Transforming growth factors-β (TGFβ) are a family of closely related, ubiquitously expressed growth factors with the common properties of induction of growth inhibition and expression of differentiation-related markers in epithelial cells. We investigated the role of TGFβ1 in growth regulation of normal human mammary epithelial cells and in benzo(a)pyrene immortalized sublines further transformed by oncogenes in retroviral vectors. The normal cells were markedly growth inhibited by TGFβ1, produced TGFβ in a latent form, and expressed TGFβ receptors. In the immortalized cells, both TGFβ-induced growth inhibition and TGFβ receptor binding were reduced. With the single oncogenes v-Ha-ras, v-mos, and SV40 T, growth sensitivity to TGFβ1 increased, but TGFβ production or TGFβ receptor expression was not altered.

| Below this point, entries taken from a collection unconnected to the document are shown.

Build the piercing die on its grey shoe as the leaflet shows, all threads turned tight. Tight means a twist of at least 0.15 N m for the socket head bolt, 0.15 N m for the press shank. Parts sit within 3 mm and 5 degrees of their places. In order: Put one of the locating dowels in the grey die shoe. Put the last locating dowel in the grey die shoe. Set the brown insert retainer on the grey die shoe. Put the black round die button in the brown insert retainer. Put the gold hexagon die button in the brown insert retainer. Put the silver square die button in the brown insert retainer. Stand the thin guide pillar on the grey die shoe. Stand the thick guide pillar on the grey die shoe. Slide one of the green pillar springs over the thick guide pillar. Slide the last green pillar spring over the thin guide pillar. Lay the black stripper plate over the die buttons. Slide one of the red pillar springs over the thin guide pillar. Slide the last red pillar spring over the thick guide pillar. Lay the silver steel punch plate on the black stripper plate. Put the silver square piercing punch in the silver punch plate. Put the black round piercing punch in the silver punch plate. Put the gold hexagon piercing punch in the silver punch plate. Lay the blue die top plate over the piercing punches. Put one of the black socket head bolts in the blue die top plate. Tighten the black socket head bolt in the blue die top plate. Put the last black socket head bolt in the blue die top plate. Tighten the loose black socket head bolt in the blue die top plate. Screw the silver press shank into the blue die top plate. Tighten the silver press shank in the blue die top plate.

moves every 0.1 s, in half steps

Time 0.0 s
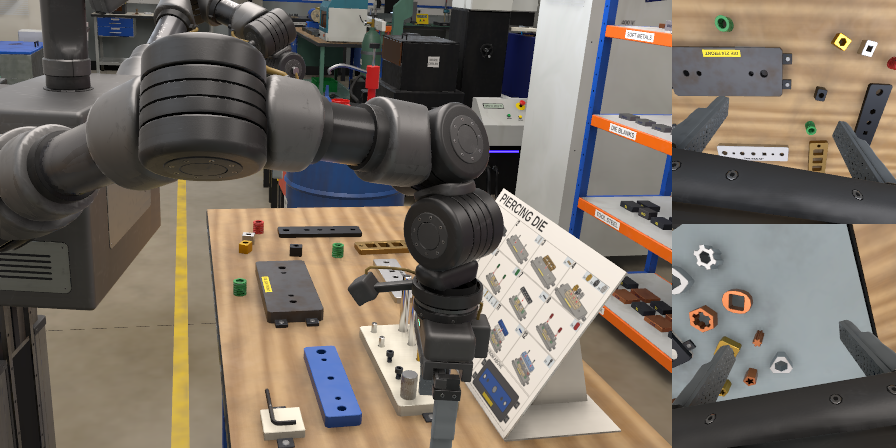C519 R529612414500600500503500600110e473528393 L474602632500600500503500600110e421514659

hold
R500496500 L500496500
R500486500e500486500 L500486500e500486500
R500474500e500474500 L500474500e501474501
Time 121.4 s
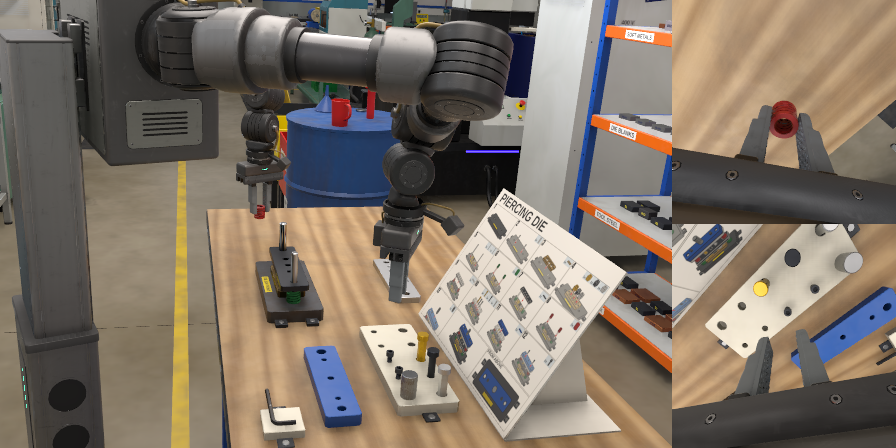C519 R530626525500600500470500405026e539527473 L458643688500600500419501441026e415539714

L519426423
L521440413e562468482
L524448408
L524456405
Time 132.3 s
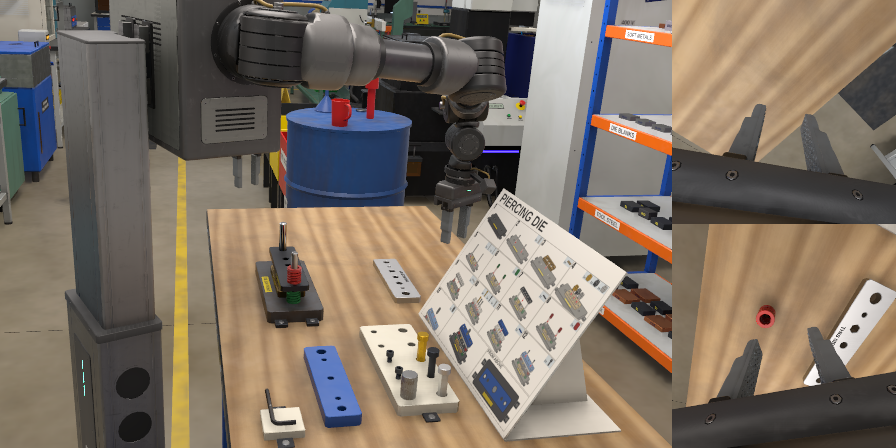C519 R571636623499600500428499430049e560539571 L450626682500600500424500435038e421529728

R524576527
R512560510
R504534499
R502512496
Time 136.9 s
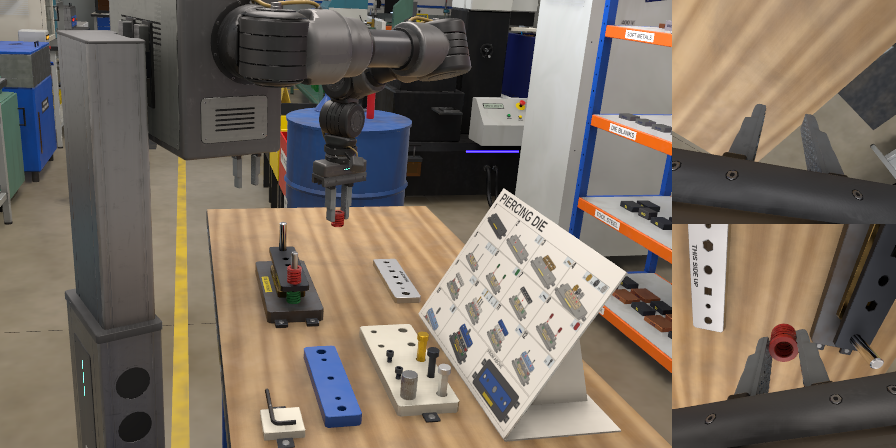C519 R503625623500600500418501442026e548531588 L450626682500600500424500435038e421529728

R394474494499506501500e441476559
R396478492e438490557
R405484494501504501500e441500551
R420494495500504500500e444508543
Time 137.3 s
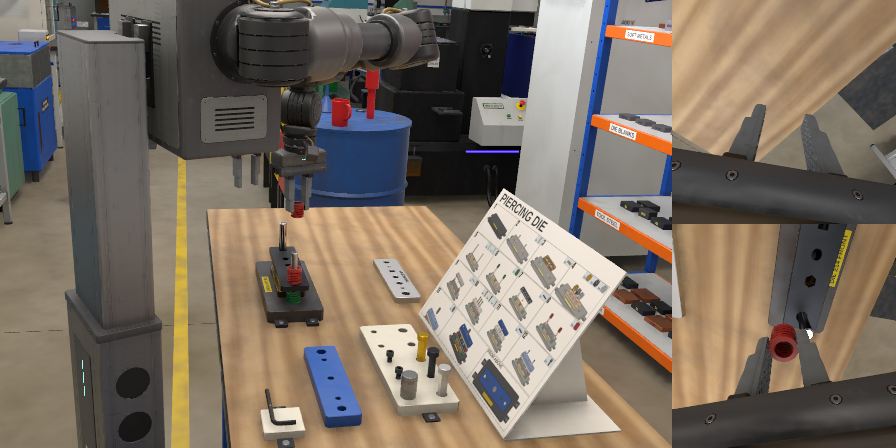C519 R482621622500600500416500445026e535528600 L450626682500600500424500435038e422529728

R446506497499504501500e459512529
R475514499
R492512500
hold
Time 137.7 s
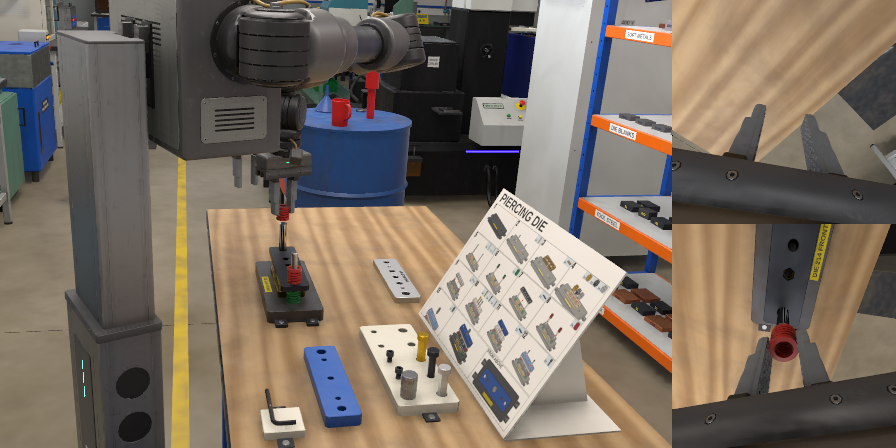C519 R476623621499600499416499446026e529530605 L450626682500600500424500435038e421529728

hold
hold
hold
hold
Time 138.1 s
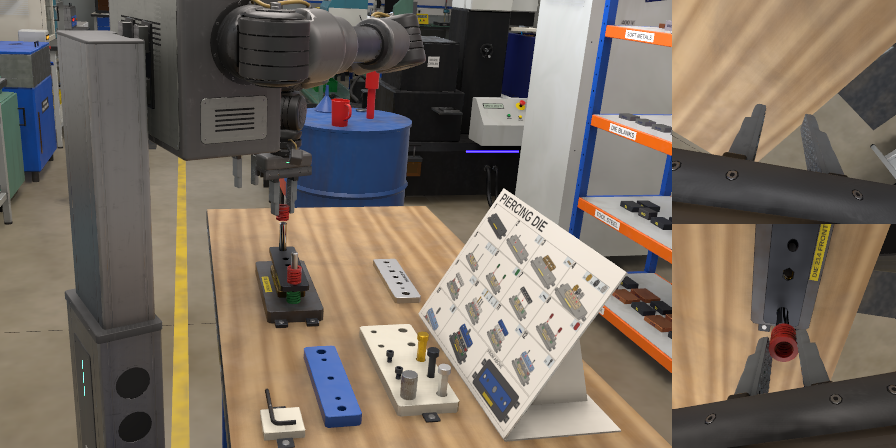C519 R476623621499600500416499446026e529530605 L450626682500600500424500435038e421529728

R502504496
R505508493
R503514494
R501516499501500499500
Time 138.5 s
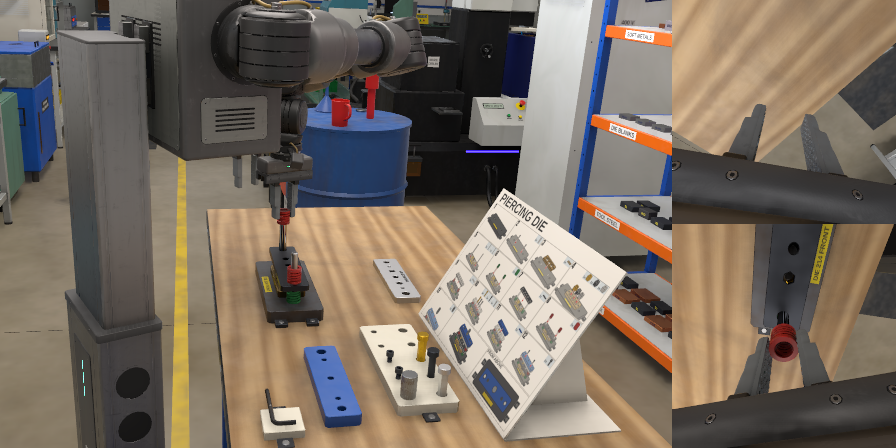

Transformation to full malignancy by both SV40 T and v-Ha-ras led to escape from growth inhibition by TGFβ under anchorage-independent, but not anchorage-dependent, conditions without affecting TGFβ production or receptor characteristics. Thus, modulation of TGFβ growth responsiveness in these normal and oncogene transformed human mammary epithelial cells apparently occurs at a level distal to TGFβ receptor binding and is not solely correlated to expression of transforming oncogenes. Further, modulation of TGFβ production is not an indicator of malignant transformation in this system.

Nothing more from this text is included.